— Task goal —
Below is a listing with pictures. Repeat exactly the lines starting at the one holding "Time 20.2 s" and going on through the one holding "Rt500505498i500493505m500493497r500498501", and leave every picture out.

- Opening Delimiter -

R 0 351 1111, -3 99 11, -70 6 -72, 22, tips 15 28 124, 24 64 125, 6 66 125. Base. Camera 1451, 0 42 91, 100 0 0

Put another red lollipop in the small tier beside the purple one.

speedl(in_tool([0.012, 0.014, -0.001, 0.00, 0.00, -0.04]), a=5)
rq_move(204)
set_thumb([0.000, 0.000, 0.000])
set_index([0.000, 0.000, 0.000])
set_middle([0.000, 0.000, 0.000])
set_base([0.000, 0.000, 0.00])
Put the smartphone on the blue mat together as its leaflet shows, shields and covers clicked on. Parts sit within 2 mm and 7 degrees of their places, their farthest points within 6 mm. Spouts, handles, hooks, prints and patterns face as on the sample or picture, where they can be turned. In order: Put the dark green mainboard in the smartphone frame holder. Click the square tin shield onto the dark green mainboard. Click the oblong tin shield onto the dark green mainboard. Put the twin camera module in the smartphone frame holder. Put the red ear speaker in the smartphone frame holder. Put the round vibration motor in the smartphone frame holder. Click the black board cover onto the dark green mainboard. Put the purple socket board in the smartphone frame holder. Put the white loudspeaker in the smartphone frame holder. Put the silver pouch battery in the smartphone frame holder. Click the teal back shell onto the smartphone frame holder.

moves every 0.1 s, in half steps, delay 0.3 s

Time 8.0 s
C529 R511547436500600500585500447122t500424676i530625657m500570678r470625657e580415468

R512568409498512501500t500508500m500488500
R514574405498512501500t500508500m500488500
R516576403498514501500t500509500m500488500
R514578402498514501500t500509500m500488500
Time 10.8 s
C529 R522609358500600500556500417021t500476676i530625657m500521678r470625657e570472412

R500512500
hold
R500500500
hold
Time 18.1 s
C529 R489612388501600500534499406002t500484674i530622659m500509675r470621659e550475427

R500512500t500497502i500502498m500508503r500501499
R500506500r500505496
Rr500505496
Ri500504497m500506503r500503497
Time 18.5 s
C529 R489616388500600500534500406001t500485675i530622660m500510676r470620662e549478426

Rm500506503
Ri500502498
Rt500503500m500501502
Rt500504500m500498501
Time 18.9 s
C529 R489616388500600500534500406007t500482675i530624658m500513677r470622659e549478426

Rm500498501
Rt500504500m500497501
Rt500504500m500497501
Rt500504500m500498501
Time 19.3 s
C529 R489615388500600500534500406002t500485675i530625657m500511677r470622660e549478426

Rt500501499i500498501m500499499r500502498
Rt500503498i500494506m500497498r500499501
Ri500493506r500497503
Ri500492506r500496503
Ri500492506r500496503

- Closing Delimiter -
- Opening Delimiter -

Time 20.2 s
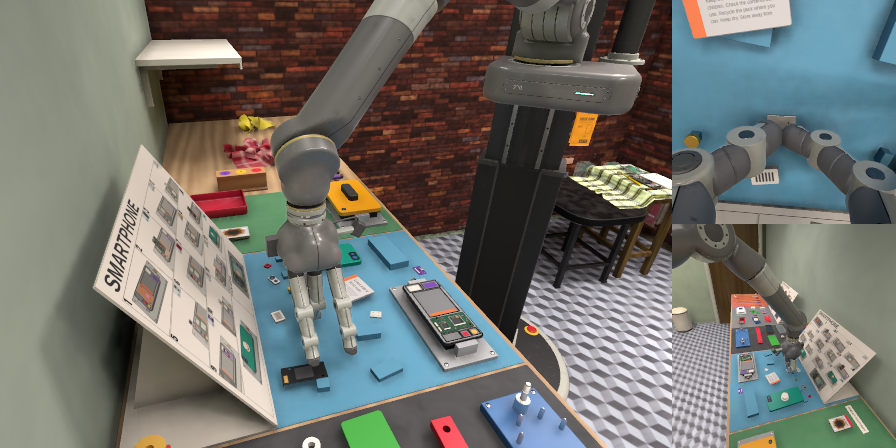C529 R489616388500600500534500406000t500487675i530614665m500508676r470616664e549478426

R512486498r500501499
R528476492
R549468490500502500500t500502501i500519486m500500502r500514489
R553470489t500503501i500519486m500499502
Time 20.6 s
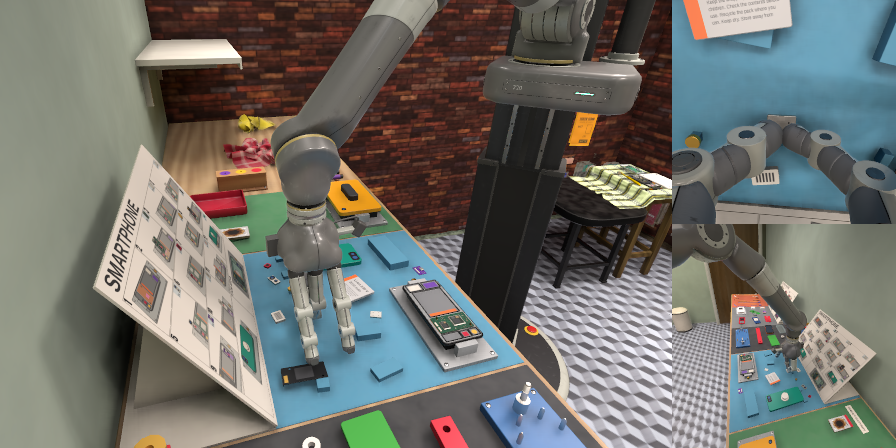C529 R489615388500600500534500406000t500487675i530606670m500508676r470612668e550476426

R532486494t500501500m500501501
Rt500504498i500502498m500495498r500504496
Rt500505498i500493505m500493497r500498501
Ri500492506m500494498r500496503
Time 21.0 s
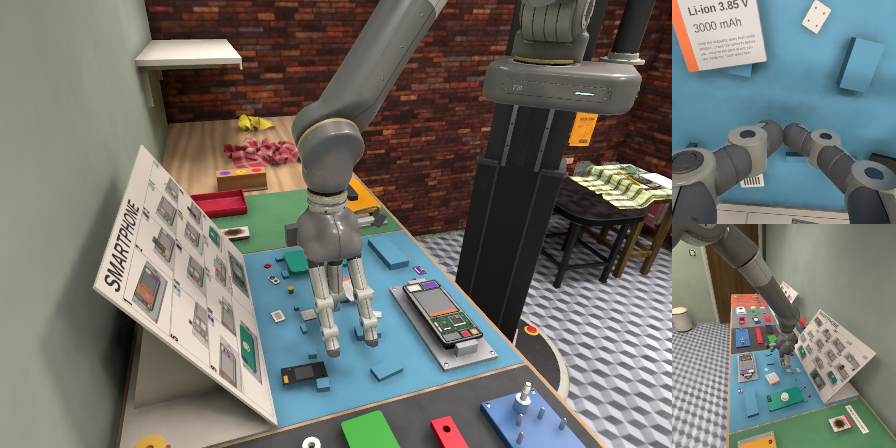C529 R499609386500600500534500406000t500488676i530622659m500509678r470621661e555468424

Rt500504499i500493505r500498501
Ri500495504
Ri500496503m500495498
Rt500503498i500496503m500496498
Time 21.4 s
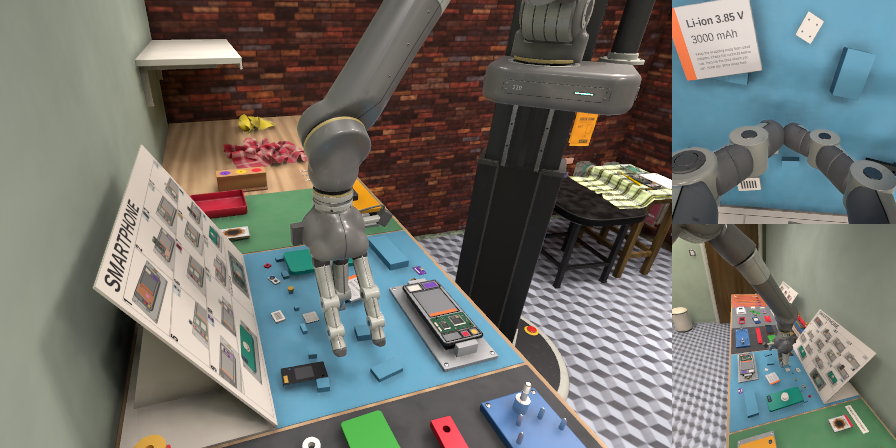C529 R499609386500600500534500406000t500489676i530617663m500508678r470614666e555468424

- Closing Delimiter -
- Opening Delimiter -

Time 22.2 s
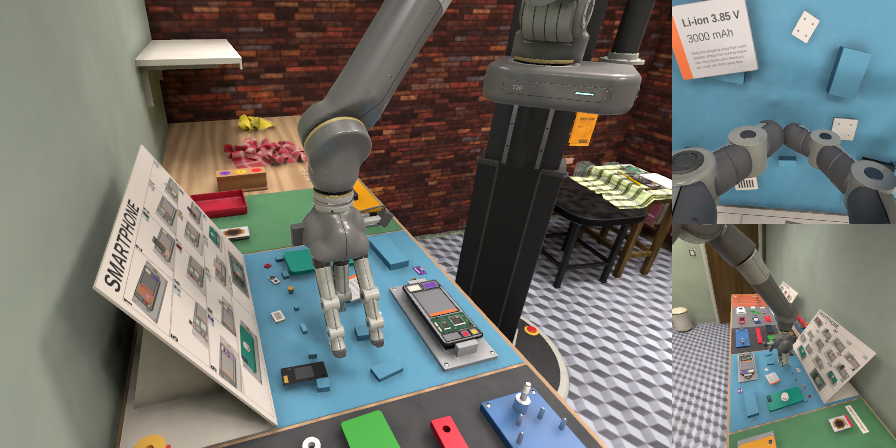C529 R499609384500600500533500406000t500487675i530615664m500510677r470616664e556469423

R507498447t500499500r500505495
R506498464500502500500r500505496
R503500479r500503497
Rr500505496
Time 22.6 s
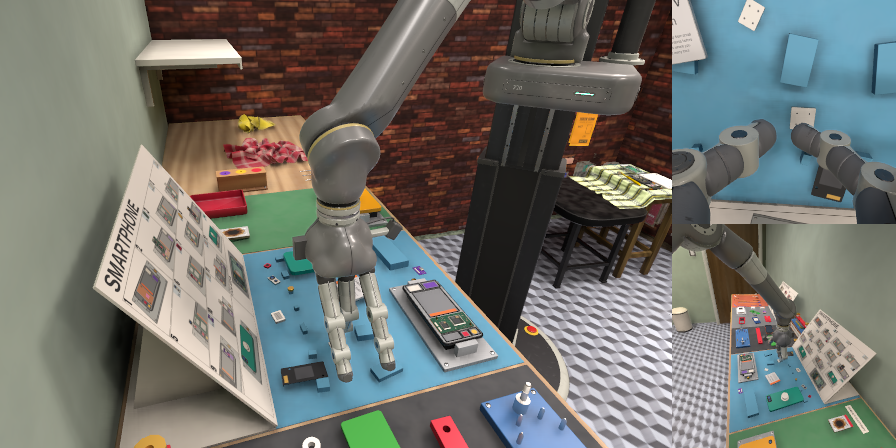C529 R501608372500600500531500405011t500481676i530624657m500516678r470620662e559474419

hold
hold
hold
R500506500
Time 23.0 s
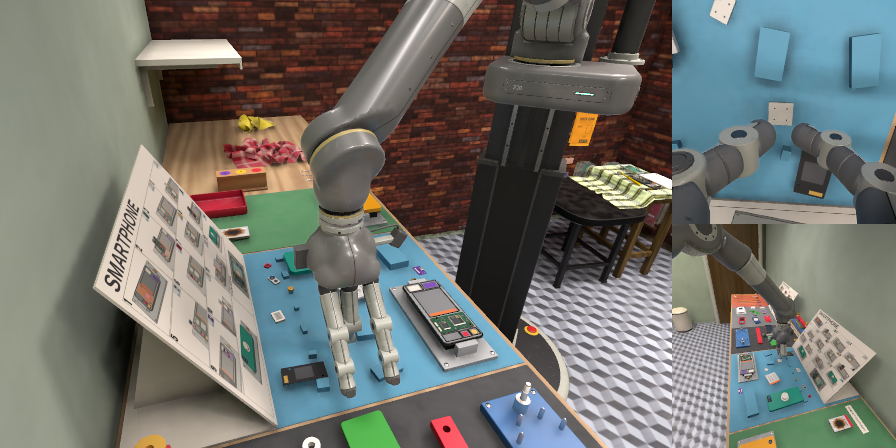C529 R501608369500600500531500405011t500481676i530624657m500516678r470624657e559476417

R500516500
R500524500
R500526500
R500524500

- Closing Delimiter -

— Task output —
Time 20.2 s
C529 R489616388500600500534500406000t500487675i530614665m500508676r470616664e549478426

R512486498r500501499
R528476492
R549468490500502500500t500502501i500519486m500500502r500514489
R553470489t500503501i500519486m500499502
Time 20.6 s
C529 R489615388500600500534500406000t500487675i530606670m500508676r470612668e550476426

R532486494t500501500m500501501
Rt500504498i500502498m500495498r500504496
Rt500505498i500493505m500493497r500498501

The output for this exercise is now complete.